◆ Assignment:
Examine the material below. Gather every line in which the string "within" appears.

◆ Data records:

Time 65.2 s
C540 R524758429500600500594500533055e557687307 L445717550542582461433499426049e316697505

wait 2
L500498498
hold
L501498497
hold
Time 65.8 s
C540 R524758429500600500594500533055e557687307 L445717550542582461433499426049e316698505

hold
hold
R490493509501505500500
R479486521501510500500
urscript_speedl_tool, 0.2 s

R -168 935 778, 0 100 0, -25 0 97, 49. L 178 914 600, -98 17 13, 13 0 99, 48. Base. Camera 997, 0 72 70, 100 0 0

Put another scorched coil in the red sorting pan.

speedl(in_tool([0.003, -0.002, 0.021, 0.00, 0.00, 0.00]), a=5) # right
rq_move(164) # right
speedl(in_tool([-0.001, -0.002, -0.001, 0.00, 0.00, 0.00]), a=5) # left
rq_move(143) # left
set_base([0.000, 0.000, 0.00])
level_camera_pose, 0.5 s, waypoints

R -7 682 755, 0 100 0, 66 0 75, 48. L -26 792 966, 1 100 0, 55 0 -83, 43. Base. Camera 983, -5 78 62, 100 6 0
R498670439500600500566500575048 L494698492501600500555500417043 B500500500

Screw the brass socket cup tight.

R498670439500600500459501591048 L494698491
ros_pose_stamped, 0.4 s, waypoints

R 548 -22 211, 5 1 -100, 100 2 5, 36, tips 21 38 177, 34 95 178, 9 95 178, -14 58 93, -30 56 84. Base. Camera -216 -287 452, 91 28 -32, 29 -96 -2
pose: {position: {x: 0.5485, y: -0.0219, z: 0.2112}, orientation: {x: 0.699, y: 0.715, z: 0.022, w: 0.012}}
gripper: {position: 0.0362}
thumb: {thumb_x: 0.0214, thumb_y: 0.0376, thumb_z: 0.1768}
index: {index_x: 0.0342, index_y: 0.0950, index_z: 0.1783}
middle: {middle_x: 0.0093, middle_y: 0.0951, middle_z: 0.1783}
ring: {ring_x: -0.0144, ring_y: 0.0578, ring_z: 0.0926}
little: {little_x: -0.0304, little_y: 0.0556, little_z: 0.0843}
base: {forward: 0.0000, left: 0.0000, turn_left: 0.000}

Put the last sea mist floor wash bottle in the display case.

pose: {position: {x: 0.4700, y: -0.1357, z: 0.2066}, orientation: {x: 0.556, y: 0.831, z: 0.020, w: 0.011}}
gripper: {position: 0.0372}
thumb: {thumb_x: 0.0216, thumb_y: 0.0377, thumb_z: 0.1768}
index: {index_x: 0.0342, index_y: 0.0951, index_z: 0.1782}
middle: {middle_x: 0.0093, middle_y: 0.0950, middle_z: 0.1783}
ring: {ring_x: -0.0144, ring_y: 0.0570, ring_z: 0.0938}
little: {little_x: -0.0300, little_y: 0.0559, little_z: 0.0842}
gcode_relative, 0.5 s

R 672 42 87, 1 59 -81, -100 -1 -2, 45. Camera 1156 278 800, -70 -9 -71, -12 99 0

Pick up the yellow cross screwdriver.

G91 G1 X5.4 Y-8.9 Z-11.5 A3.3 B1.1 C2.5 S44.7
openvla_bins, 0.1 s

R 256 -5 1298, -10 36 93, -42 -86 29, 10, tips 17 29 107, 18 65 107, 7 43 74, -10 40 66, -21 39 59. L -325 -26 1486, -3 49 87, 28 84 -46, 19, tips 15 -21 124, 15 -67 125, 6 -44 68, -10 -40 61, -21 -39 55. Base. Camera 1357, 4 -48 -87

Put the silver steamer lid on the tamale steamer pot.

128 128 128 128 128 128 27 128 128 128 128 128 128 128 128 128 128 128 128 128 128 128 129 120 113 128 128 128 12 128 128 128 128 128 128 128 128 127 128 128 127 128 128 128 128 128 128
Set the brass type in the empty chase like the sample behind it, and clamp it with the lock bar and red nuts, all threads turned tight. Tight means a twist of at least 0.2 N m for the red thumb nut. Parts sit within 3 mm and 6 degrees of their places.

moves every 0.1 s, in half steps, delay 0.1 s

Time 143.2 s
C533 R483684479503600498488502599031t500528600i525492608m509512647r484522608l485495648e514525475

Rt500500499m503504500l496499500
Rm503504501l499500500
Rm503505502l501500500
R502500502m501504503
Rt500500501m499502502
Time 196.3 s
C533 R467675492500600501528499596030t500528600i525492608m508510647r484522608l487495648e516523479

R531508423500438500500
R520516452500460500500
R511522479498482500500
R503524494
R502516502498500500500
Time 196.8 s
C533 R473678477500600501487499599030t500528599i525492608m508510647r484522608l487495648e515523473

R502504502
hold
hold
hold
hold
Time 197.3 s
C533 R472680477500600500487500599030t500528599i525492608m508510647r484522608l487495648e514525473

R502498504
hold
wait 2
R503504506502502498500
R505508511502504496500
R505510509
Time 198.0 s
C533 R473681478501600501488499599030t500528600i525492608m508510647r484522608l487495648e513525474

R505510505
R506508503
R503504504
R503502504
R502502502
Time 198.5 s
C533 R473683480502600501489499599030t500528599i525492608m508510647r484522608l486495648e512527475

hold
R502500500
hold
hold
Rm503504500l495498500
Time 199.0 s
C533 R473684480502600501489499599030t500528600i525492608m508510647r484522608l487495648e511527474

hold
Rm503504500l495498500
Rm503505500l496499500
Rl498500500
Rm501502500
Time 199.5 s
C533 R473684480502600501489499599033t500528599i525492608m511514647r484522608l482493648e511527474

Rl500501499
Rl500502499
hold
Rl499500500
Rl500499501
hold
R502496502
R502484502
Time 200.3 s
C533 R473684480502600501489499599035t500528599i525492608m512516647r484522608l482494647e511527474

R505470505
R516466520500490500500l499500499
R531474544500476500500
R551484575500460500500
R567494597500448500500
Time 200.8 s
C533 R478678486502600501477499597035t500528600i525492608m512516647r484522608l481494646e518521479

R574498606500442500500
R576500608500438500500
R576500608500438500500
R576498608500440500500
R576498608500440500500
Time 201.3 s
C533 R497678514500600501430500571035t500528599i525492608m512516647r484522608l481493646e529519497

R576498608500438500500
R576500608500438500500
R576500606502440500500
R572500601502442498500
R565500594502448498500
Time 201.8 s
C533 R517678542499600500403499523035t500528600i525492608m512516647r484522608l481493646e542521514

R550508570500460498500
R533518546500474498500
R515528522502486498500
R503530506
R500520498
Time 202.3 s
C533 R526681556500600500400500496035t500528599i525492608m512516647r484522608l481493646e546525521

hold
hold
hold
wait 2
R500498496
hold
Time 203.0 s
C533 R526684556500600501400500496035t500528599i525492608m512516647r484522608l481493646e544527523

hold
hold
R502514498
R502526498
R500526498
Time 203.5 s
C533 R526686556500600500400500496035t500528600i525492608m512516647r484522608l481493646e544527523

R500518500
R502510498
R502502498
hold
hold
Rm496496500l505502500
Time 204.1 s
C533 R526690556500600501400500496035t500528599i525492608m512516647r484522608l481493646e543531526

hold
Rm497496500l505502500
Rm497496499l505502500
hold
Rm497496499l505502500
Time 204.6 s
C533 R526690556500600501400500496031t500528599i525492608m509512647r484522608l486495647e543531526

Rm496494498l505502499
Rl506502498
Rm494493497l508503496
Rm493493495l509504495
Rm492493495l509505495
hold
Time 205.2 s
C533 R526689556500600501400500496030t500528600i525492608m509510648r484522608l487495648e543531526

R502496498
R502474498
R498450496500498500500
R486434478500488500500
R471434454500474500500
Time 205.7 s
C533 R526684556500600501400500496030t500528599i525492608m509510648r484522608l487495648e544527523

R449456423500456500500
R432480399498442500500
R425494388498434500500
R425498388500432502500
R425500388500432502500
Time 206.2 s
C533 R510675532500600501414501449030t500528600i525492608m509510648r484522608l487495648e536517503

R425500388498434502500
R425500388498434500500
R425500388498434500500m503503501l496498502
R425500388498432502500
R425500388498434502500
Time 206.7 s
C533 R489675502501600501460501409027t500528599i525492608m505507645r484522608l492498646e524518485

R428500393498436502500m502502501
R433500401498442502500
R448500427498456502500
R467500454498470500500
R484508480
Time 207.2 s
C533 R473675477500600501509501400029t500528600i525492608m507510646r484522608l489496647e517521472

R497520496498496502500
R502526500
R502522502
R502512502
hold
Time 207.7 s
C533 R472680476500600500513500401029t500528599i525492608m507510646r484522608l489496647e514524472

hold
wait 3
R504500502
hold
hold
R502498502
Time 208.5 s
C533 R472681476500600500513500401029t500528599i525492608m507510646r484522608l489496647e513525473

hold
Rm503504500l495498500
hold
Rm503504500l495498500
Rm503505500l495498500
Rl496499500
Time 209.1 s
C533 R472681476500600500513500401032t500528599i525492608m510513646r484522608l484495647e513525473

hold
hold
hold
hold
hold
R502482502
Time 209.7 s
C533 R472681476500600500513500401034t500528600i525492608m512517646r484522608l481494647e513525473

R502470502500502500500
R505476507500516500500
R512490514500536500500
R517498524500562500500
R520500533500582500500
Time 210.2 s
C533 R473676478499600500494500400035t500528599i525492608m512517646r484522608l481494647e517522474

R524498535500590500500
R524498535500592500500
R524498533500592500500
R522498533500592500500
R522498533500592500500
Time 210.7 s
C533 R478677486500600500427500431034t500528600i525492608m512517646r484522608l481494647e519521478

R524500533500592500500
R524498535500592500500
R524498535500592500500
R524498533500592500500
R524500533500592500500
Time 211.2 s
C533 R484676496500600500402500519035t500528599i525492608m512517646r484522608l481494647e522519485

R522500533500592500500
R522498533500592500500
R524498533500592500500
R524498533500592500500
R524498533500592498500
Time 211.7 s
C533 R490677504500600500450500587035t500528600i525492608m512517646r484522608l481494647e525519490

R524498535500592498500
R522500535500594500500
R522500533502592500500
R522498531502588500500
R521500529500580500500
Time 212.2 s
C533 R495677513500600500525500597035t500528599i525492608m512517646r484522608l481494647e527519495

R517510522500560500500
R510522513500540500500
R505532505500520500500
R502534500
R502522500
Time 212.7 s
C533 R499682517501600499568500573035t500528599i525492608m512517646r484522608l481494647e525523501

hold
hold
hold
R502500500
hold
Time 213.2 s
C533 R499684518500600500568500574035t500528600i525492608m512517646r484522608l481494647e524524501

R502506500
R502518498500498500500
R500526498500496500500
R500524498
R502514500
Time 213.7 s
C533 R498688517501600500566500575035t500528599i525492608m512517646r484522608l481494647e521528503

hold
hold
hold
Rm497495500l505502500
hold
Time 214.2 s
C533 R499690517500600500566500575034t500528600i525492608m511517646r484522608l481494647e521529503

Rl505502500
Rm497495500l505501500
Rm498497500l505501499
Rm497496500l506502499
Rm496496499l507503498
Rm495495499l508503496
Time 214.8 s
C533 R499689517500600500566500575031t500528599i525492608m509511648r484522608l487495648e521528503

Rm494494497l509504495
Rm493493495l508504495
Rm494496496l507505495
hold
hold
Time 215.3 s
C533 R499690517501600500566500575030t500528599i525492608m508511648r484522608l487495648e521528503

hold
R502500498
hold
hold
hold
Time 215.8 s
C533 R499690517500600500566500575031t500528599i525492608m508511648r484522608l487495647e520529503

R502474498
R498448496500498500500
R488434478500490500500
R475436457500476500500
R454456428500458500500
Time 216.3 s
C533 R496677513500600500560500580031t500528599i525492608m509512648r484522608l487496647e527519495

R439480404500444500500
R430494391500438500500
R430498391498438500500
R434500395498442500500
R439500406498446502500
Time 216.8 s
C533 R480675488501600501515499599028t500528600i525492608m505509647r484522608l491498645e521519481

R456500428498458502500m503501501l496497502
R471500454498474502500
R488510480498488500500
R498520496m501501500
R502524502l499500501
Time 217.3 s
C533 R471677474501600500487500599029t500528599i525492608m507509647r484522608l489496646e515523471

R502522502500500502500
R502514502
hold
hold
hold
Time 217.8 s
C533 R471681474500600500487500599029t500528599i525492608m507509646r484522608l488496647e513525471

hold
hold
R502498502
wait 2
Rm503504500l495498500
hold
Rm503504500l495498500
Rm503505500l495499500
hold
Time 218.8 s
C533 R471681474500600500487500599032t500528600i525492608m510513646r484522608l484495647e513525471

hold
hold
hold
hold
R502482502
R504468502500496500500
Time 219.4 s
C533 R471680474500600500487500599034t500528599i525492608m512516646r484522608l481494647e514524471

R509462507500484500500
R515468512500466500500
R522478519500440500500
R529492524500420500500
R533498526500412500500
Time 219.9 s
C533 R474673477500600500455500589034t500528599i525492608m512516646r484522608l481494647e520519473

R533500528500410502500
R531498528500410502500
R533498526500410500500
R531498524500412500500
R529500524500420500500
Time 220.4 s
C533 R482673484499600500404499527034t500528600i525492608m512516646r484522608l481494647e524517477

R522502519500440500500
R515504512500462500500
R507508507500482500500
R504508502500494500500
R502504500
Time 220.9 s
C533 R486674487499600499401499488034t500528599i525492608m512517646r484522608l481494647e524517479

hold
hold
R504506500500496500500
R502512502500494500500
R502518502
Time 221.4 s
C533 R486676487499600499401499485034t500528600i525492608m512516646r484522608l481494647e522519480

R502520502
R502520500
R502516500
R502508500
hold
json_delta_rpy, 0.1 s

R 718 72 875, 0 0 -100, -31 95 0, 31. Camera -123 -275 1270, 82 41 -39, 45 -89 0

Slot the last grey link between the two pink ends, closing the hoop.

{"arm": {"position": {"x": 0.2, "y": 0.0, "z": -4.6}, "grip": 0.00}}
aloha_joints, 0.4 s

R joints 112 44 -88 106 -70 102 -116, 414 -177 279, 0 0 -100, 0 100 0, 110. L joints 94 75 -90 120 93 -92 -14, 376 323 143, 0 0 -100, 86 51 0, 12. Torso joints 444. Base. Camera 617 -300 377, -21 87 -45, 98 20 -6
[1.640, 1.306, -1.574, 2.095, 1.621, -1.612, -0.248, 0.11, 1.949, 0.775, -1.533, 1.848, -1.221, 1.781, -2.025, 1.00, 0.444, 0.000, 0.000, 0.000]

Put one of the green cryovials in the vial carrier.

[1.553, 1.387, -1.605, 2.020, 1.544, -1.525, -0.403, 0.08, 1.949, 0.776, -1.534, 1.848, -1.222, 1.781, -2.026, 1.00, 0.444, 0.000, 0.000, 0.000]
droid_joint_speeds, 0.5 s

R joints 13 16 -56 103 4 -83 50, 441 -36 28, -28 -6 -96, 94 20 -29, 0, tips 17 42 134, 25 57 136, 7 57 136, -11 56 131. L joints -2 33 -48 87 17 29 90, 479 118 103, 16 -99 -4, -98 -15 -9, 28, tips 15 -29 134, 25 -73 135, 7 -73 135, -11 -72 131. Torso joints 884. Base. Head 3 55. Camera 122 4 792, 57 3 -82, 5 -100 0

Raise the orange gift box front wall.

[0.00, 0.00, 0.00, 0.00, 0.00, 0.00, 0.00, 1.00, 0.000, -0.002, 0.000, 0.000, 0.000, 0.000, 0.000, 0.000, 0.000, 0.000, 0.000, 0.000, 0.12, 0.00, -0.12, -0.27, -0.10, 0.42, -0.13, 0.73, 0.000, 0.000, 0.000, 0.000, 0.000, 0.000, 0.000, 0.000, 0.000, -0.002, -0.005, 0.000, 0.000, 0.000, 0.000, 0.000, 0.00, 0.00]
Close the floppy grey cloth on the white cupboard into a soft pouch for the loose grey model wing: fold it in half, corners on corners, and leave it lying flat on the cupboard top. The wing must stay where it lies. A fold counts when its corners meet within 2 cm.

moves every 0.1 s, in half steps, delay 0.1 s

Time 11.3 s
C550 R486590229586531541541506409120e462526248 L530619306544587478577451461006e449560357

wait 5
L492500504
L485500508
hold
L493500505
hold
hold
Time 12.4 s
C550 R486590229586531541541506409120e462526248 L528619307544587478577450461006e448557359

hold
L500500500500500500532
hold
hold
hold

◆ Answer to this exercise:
Set the brass type in the empty chase like the sample behind it, and clamp it with the lock bar and red nuts, all threads turned tight. Tight means a twist of at least 0.2 N m for the red thumb nut. Parts sit within 3 mm and 6 degrees of their places.
Close the floppy grey cloth on the white cupboard into a soft pouch for the loose grey model wing: fold it in half, corners on corners, and leave it lying flat on the cupboard top. The wing must stay where it lies. A fold counts when its corners meet within 2 cm.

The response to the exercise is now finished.